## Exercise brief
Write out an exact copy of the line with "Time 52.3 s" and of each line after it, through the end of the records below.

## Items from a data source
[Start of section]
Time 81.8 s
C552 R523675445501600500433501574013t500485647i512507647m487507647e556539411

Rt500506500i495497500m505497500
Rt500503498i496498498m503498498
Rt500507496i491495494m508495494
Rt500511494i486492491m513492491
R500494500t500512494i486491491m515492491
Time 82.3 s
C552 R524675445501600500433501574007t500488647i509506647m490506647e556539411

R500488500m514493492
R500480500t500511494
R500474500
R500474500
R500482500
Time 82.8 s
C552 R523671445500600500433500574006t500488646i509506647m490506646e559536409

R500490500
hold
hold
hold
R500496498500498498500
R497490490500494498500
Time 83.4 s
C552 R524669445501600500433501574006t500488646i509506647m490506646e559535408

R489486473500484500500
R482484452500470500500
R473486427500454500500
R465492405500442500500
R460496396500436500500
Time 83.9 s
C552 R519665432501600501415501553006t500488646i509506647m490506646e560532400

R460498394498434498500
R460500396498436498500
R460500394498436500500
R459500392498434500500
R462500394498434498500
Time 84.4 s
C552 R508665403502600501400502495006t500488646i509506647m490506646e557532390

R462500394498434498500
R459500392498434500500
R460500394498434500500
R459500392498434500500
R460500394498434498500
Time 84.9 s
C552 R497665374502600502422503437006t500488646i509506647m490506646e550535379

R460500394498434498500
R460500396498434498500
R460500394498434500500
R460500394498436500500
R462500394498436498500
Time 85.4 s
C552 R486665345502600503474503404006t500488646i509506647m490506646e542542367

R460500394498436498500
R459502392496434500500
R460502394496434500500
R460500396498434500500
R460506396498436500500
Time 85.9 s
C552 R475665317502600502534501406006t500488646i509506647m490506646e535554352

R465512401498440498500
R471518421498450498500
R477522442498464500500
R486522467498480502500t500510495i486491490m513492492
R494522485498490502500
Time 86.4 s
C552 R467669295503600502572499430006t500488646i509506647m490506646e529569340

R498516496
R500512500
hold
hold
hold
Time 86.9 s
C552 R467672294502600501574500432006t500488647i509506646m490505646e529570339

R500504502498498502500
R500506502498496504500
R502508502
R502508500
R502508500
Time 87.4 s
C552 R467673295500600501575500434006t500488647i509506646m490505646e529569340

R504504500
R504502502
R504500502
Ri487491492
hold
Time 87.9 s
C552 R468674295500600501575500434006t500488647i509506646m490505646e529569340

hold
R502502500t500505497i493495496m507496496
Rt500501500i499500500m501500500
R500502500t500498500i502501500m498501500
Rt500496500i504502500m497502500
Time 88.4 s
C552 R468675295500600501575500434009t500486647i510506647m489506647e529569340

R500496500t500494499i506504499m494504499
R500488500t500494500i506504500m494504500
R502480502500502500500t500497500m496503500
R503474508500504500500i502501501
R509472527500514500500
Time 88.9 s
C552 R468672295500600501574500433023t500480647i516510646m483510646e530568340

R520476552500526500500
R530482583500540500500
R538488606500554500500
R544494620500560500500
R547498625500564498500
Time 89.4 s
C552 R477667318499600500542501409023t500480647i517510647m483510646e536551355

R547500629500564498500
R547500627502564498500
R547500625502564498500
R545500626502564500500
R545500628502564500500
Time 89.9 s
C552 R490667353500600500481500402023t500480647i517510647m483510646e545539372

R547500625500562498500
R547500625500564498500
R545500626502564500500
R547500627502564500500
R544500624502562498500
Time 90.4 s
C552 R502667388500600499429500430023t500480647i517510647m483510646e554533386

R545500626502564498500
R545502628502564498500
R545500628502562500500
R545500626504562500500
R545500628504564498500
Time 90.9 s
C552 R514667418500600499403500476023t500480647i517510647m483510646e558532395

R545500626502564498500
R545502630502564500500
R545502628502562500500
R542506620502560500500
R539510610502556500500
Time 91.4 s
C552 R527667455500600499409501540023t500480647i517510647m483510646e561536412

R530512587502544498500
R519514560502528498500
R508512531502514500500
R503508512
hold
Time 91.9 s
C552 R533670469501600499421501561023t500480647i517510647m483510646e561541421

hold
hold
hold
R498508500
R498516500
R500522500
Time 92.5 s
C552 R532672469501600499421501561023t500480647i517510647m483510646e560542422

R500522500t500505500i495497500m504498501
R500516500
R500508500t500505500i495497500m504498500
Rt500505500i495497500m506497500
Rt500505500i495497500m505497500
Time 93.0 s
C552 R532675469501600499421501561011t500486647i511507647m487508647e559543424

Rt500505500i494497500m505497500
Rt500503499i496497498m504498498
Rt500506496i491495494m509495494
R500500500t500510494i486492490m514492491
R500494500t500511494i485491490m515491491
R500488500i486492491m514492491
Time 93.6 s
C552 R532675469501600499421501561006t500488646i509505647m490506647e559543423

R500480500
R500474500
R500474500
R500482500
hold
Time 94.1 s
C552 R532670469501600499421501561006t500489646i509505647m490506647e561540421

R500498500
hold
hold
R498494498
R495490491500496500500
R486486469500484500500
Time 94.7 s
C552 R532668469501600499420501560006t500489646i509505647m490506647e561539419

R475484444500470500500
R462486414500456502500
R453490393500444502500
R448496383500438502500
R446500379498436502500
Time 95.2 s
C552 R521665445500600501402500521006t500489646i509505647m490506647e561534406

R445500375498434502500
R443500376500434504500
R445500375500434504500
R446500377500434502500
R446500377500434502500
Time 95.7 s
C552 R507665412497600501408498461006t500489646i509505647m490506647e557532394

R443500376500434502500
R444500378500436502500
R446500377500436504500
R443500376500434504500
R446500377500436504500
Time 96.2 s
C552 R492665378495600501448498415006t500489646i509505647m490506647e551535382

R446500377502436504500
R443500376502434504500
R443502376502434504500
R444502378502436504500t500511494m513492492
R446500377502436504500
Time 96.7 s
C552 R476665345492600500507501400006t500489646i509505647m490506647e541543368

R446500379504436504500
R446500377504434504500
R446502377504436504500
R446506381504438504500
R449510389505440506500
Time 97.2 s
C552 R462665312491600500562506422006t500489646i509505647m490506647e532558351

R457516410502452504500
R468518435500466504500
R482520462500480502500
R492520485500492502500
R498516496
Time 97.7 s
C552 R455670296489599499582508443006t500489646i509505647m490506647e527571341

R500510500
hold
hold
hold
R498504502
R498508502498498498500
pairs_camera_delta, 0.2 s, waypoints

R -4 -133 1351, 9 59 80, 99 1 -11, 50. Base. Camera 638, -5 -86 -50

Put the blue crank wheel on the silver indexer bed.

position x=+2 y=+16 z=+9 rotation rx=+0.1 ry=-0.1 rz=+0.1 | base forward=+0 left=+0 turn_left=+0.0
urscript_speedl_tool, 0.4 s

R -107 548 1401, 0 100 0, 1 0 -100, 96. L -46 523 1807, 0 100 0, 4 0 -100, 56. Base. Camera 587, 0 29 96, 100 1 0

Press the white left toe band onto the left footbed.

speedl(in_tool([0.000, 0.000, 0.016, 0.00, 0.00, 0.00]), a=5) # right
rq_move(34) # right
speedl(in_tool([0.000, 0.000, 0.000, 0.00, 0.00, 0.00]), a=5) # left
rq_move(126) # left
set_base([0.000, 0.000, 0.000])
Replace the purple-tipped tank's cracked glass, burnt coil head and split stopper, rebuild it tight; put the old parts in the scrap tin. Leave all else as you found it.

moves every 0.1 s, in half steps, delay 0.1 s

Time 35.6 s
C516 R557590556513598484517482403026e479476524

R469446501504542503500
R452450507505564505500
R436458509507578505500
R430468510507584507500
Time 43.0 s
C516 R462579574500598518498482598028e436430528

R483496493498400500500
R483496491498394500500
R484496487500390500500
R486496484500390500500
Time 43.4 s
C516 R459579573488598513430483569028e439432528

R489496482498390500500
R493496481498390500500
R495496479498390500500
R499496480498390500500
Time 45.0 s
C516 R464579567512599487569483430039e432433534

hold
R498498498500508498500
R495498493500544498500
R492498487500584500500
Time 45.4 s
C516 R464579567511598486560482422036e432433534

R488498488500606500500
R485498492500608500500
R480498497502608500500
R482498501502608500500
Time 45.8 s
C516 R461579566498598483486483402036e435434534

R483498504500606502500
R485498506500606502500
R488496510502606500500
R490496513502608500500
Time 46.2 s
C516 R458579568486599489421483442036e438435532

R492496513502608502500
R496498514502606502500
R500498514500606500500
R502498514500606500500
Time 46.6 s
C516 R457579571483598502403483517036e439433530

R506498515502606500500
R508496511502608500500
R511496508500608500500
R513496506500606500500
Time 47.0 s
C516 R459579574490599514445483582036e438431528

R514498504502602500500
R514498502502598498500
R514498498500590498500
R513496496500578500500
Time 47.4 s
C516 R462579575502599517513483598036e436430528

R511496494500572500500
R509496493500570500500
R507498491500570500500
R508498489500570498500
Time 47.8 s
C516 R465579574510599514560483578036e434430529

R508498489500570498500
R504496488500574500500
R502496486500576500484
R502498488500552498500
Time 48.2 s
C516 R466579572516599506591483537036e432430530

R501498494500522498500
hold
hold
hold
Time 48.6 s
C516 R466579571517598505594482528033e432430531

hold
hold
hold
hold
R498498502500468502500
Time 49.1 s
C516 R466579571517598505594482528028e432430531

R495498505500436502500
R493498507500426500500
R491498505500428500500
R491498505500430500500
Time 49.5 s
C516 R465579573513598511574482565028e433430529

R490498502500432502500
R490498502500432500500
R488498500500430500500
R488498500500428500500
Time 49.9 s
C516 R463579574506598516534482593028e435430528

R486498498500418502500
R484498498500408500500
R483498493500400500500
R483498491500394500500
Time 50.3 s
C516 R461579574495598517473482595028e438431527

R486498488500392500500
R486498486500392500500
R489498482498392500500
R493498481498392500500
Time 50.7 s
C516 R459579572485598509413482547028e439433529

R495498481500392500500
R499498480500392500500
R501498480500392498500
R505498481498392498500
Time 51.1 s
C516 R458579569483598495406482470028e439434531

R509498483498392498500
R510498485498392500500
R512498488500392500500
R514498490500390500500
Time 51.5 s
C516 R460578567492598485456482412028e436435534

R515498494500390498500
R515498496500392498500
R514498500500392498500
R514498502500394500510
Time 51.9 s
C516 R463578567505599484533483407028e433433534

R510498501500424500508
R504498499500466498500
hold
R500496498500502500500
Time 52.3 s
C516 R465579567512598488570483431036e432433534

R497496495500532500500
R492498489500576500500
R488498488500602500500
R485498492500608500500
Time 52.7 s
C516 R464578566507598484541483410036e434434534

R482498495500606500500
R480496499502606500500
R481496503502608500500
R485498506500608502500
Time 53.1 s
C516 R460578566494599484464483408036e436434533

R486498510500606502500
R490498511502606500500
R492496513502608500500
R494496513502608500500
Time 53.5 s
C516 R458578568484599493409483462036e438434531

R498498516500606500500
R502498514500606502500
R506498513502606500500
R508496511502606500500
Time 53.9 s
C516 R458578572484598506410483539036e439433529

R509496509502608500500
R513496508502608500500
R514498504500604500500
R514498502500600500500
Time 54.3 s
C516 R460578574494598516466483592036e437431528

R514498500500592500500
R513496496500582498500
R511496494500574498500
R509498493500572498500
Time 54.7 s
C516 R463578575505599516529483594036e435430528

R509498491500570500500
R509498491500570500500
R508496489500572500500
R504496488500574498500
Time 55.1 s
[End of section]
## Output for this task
Time 52.3 s
C516 R465579567512598488570483431036e432433534

R497496495500532500500
R492498489500576500500
R488498488500602500500
R485498492500608500500
Time 52.7 s
C516 R464578566507598484541483410036e434434534

R482498495500606500500
R480496499502606500500
R481496503502608500500
R485498506500608502500
Time 53.1 s
C516 R460578566494599484464483408036e436434533

R486498510500606502500
R490498511502606500500
R492496513502608500500
R494496513502608500500
Time 53.5 s
C516 R458578568484599493409483462036e438434531

R498498516500606500500
R502498514500606502500
R506498513502606500500
R508496511502606500500
Time 53.9 s
C516 R458578572484598506410483539036e439433529

R509496509502608500500
R513496508502608500500
R514498504500604500500
R514498502500600500500
Time 54.3 s
C516 R460578574494598516466483592036e437431528

R514498500500592500500
R513496496500582498500
R511496494500574498500
R509498493500572498500
Time 54.7 s
C516 R463578575505599516529483594036e435430528

R509498491500570500500
R509498491500570500500
R508496489500572500500
R504496488500574498500
Time 55.1 s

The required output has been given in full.